Je ne peux pas nier ce que Hiali vient de dire. J'avais les meilleures des intentions, mais au final, mon arrogance qui m'a permis de croire que je pouvais plier les règles de l'univers à ma volonté n'a fait que le détruire. Résigné, je m'assoies à même le sol et croise les jambes.
– Et tu es là pour rendre ton ultime sentence sur moi, c'est ça ?
Oh, ce que j'aimerais bien, mais comme je te l'ai dis, j'arrive à peine à maintenir mon existence... Je ne peux même pas invoquer une faible brise pour caresser ta joue... Quelle humiliation, pour la déité qui a régné sur tous les ouragans du monde... Non, si je suis ici, c'est pour partager mes derniers instants avec l'une des dernières entités avec qui je peux encore converser. Tu me dois bien ça, après avoir entraîné ma perte...
– Une des dernières ? je relève avec étonnement. Il reste encore des êtres pensants ici ?
Deux autres, oui. Mais tu es celui que j'ai décidé de harceler, sois en honoré. Et surtout, je voulais que tu me parles de ton ultime espoir...
Décidément, les dieux voient tout... Enfin, avec la disparition du monde, ce n'est pas comme s'il restait beaucoup de choses à voir...
– Le rêve d'un vœux fou... Un espoir qui, au final, ne va rien réparé... Il est possible que j'ai fait une erreur de calcul, ou tout simplement que ce que je m'apprête à faire est impossible, mais qu'importe. Mieux vaut persévérer dans une impasse que rester prostré et se laisser aller...
Ah, la futile volonté des mortels... Cependant, je dois avouer que ton projet, aussi fou soit-il, a du mérite... Je ne saurais dire s'il est réalisable ou non, mais au final, est-ce si important ? Sa réussite ou son échec ne sera claire qu'à la fin, quand plus rien subsistera pour servir de témoin. Alors fourvoie toi sur ta voie, car personne ne sera là pour te moquer s'il n'aboutit à rien. Et par la même logique, personne ne pourra te féliciter si ça réussi.
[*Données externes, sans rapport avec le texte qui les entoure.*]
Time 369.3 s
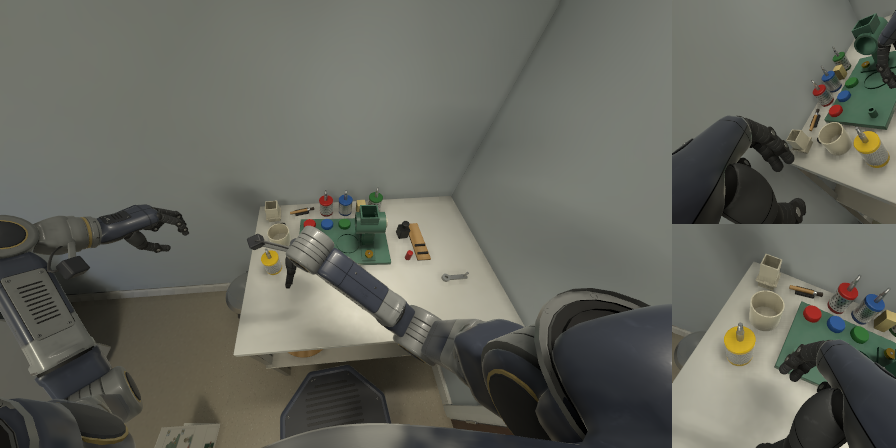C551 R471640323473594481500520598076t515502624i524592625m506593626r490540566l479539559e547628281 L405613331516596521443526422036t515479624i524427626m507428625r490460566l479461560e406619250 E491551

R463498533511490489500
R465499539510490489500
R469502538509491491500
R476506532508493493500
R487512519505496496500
Car au final, le dernier chapitre de ce monde est en train de s'écrire, et personne le lira jamais, quoi qu'il arrive.
– Je sais... Mais je veux croire en ma réussite. Je veux penser que même la fin de tout peut avoir un sens...
L'apparition devant moi s'étiole lentement, comme une flamme arrivant au bout de sa bougie.
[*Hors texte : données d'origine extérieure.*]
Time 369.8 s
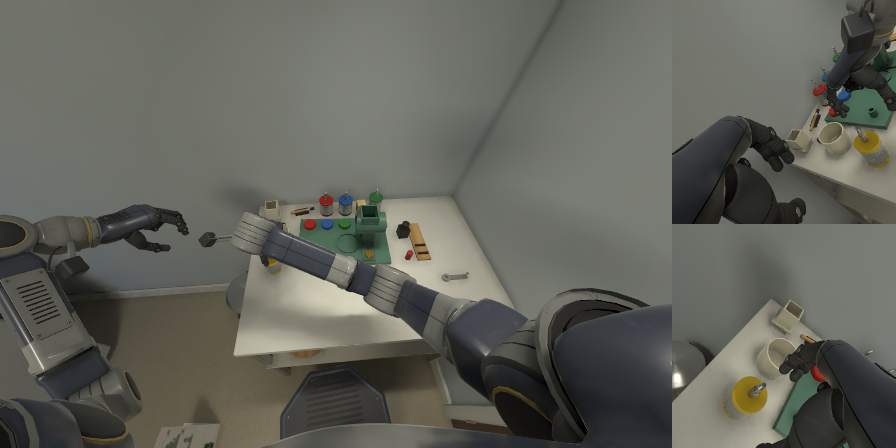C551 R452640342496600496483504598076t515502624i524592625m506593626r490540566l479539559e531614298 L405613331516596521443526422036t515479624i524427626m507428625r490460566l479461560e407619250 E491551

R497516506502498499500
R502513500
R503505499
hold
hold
L'espoir, ce poison que nous adorons tous prendre, même en connaissant ses dangers... Je te remercie de m'y avoir fait goûté avant...
J'attends la fin de la phrase, mais les mots sont perdus à jamais. La déesse disparaît de ma vue, laissant ce monde sans déité. Contre toute mes attentes, le monde ne semble pas plus vide qu'avant, comme si au final, leur présence n'avait que peu d'importance à l'échelle du monde. Un peu comme les mortels.
La pierre d'aube se met alors à vaciller, son éclat faiblissant un instant. Je scrute l'horizon et vois avec effroi que l'obscurité est en train d'approcher les murs telle la marée. Les ténèbres ont ainsi parcouru plusieurs centaines de mètres et ont commencé à effacer les murailles de la ville.
Je ne perds pas plus de temps et j'empoigne ma lance avant de me jeter dans le vide, invoquant des bourrasques autours de moi pour ralentir et contrôler ma chute. Après ce que je viens de voir, je n'ose pas imaginer qu'il me reste plus d'une journée avant la fin de tout. Je ne peux plus me permettre de traîner si je veux encore réussir.